But if Sanders himself has processed this, it’s not obvious. What’s both maddening and endearing about him as a politician is that he never changes. There are slight stylistic compromises he could probably make to sell himself a little better by traditional metrics, but he doesn’t do it. Which, frankly, is funny.

It’s also what makes him interesting, and a virtual lock to lead, as perhaps the last major act of his unusual career, a battle for the soul of the Democratic Party in
2020. The only question is, will he do it as a presidential candidate, or in some other capacity?

The Democratic political establishment has made its views on this subject very clear. The Washington Post last year basically ran an article calling Sanders the Kremlin candidate. Other op-eds in major outlets keep warning that a repeat Sanders run would somehow drive the Democratic Party into an unelectability ditch at the exact moment it needs to be unified to oust Donald Trump.
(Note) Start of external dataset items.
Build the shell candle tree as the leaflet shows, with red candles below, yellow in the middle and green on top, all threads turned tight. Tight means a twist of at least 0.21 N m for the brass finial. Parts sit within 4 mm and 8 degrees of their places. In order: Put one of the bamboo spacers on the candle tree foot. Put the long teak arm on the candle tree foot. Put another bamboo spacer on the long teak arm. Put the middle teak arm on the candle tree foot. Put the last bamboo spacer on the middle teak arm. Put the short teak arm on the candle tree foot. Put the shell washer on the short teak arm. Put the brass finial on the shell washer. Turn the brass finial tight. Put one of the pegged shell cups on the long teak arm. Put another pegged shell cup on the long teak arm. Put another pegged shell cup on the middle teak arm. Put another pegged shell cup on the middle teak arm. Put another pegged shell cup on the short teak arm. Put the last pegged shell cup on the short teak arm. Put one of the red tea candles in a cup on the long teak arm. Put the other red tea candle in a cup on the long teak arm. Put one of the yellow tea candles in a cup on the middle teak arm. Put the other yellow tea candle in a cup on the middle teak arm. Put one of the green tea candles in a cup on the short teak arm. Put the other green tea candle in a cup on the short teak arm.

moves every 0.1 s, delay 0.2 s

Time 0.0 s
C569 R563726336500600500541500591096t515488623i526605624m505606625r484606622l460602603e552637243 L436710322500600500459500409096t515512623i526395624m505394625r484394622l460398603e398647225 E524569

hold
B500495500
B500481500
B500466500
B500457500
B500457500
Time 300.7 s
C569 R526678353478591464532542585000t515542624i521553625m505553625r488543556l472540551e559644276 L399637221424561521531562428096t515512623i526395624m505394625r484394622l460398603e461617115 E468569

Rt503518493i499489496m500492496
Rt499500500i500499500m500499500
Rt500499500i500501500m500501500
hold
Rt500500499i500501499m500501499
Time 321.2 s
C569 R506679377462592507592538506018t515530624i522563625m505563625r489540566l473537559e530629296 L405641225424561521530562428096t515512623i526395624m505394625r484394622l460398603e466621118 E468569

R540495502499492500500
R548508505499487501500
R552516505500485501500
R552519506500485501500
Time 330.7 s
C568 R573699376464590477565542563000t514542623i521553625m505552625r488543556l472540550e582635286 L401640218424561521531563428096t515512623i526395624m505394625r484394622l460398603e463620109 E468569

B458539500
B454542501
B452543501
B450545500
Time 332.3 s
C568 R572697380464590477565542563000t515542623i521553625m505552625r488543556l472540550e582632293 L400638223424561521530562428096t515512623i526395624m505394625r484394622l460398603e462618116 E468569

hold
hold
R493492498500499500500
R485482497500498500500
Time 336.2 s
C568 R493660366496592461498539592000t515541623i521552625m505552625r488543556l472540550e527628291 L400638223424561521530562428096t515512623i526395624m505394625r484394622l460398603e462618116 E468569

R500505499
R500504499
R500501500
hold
Even someone I know and like, Hamilton Nolan at Splinter, recently ran a BERNIE DON’T RUN article. Nolan noted Sanders was “old as hell” and could shave off enough progressive votes to push the Democrats toward a “nightmare candidate” like Mike Bloomberg or Mark Cuban if he ran.

I disagree. We’ve been so trained to think about how other people might vote down the line that we forget: Our long-term thinking about elections is often wrong. Even Sanders himself didn’t see the last election coming.

IN BURLINGTON, where Sanders has become a larger than life figure – both revered and much groused about, like a State Dad – almost everyone seems to know him. A shockingly high percentage of people you meet can do expert Sanders impersonations. I met a kid who did a whole routine imagining Bernie gesticulating his way through a complex order at an Arby’s drive-thru.

Many Vermonters are personally familiar with the Bern Stare, that disapproving look you get when you ask Bernie a question he considers frivolous. In off years, the presidential question summons the Stare faster than any other. He’s spent the past two years going full Belichick* on any reporter who even hinted about 2020.

He still hasn’t said anything concrete, not even, seemingly, to those close to him. Although the New York Times reported last week that he and Massachusetts Senator Elizabeth Warren met and both are “probably” running, there’s been no announcement.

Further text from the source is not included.